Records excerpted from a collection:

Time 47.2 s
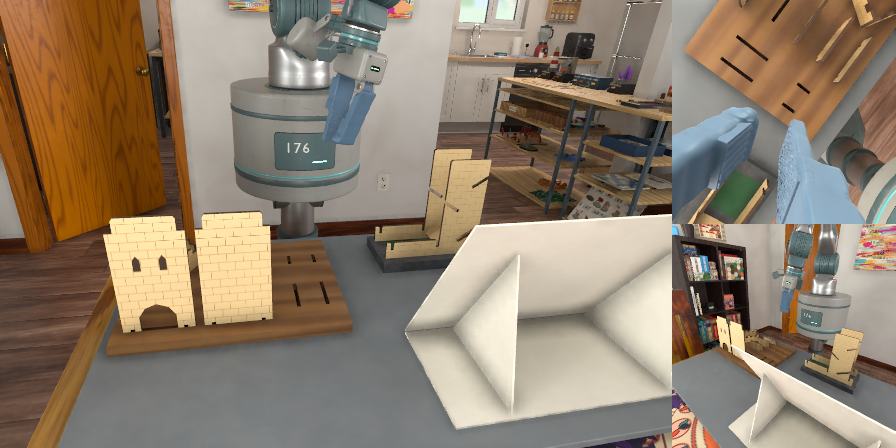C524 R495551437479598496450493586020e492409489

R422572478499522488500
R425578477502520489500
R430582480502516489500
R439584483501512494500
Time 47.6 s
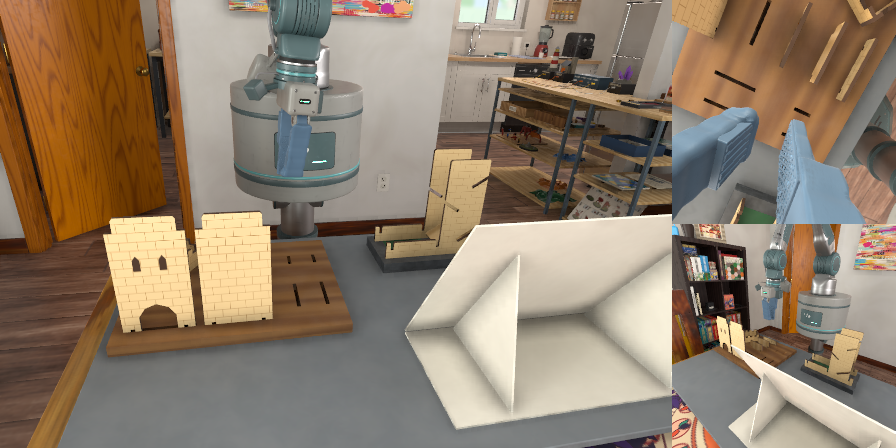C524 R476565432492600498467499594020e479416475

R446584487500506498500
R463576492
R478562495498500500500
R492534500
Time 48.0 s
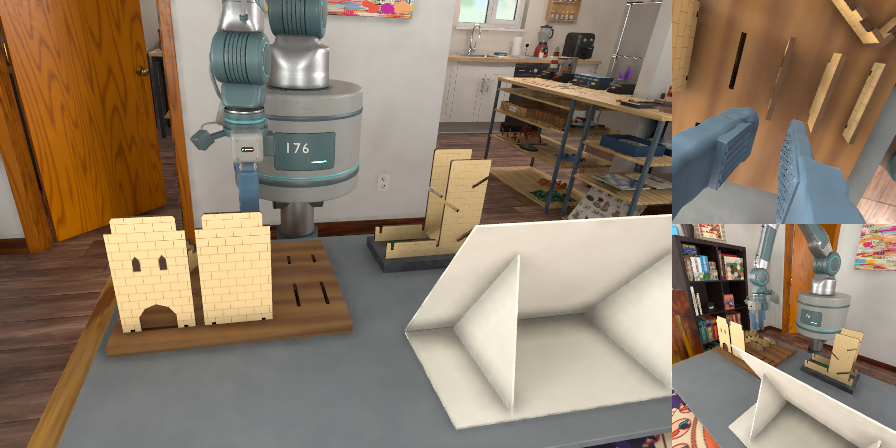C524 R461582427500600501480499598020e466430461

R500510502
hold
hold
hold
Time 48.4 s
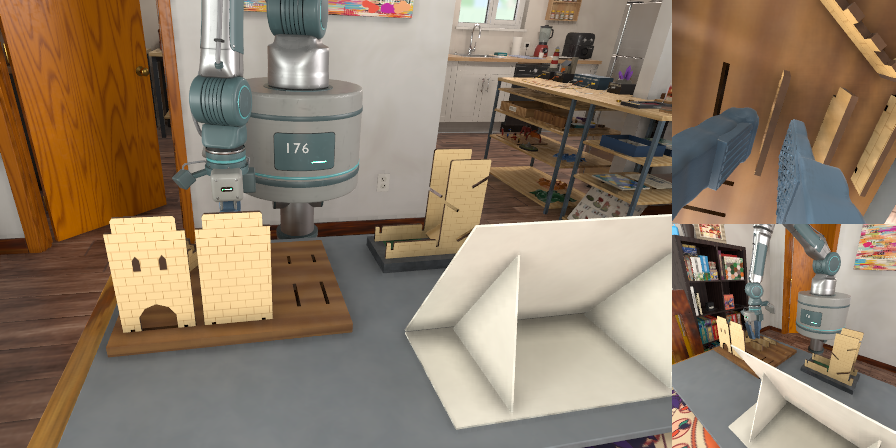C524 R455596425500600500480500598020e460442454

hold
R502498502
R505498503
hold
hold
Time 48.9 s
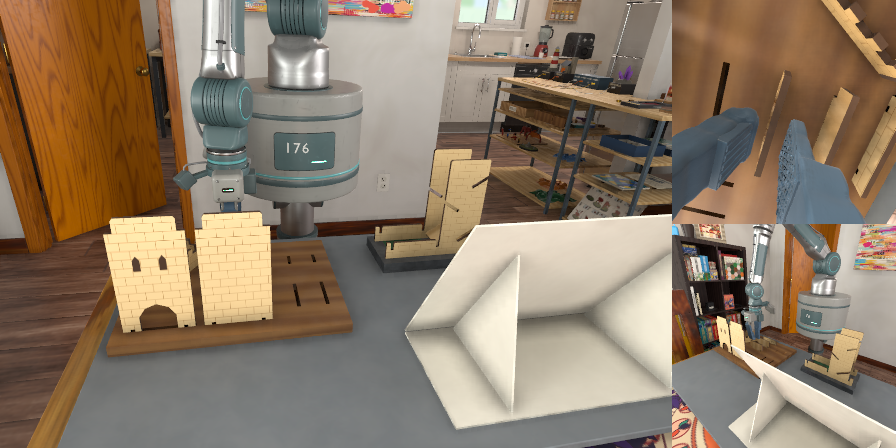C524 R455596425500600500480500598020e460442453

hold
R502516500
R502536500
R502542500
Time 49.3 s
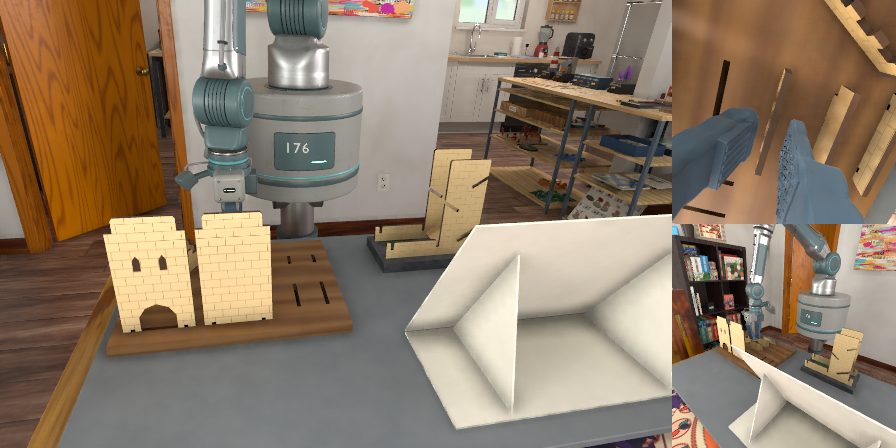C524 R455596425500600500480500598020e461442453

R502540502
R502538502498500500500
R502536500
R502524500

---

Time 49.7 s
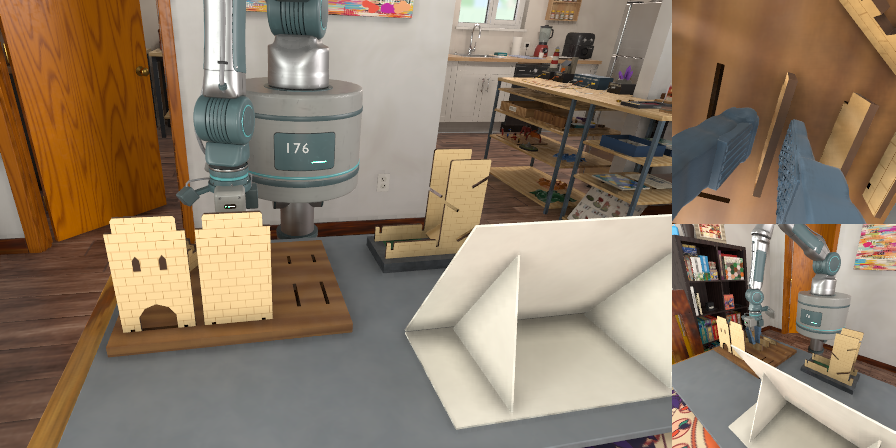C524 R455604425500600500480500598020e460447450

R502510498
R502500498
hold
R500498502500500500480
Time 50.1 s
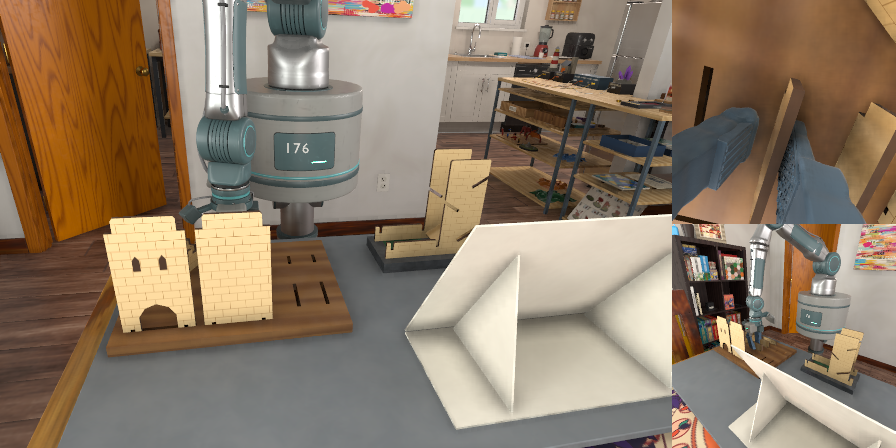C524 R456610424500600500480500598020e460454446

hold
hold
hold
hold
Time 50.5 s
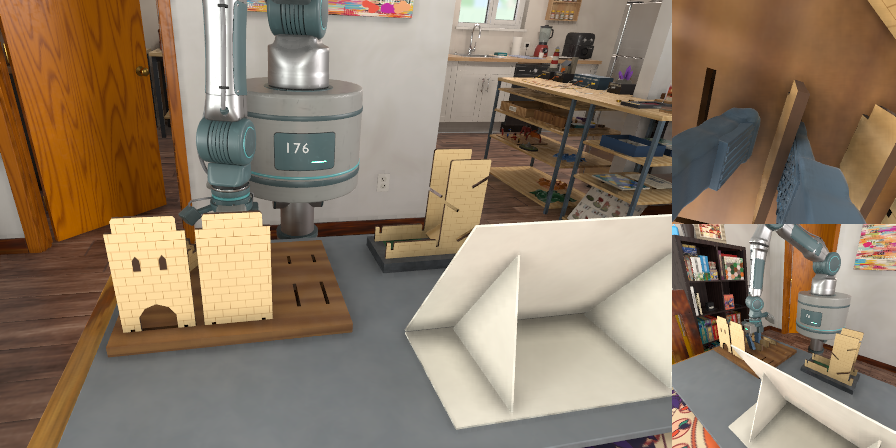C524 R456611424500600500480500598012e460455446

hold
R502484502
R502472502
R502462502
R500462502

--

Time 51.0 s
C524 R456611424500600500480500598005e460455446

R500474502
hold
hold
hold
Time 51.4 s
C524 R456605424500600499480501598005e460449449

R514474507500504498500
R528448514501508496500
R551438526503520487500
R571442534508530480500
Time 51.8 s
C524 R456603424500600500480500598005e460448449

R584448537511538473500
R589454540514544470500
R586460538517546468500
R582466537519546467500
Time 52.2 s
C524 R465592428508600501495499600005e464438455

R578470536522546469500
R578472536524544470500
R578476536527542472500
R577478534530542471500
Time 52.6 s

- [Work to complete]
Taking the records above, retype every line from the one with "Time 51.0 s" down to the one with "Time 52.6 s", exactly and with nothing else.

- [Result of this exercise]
Time 51.0 s
C524 R456611424500600500480500598005e460455446

R500474502
hold
hold
hold
Time 51.4 s
C524 R456605424500600499480501598005e460449449

R514474507500504498500
R528448514501508496500
R551438526503520487500
R571442534508530480500
Time 51.8 s
C524 R456603424500600500480500598005e460448449

R584448537511538473500
R589454540514544470500
R586460538517546468500
R582466537519546467500
Time 52.2 s
C524 R465592428508600501495499600005e464438455

R578470536522546469500
R578472536524544470500
R578476536527542472500
R577478534530542471500
Time 52.6 s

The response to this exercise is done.